Il viaggio dell’eroe è da sempre, nel cinema e nella letteratura, definito dagli ostacoli che incontra.

L’avventura sul grande schermo di Logan, iniziato nel 2000, ha portato l’iconico mutante a confrontarsi con infinite prove. Wolverine è un personaggio come il Rocky di Sylvester Stallone, due caratteri con una mitologia propria, con un universo ben identificabile, ma allo stesso tempo estremamente dipendenti dalla figura dell’attore che li interpretata. E così Hugh Jackman è Wolverine e il James Howlett cinematografico (questo il vero nome del mutante) è Jackman.
Sin dalle prime inquadrature è chiaro che questi saranno i passi più dolenti di Logan, forse gli ultimi. Seguiamo le gesta di un uomo distrutto in un futuro prossimo senza più mutanti.
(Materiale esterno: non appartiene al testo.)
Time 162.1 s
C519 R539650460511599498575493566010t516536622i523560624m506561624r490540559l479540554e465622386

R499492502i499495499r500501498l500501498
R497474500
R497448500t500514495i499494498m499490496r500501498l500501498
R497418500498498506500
I personaggi hanno smesso di vivere ma sopravvivono in attesa della morte e solo una piccola scintilla di speranza, una bambina dai poteri molto simili a quelli di Wolverine, riuscirà a tirare fuori il lupo selvaggio dentro Logan. Lo scontro decisivo, il più disperato si avvicina.
James Mangold costruisce una storia viscerale, durissima e iper violenta ma, al tempo stesso, ricca di passione. Alla fine della proiezione sembra di avere assistito all’unico vero cinecomic sul mutante e, forse, al vero e unico film sugli X-Men. Nonostante la brillante qualità delle precedenti trasposizioni, il Logan di Mangold è l’unica opera ad avere colto l’essenza disperata e reietta delle pagine del fumetto. I protagonisti tornano ad essere, come il genio di Stan Lee insegna, supereroi con super problemi. Il vero villan, degno delle migliori storie Marvel, non è una nemesi esterna bensì un demone interiore dell’eroe.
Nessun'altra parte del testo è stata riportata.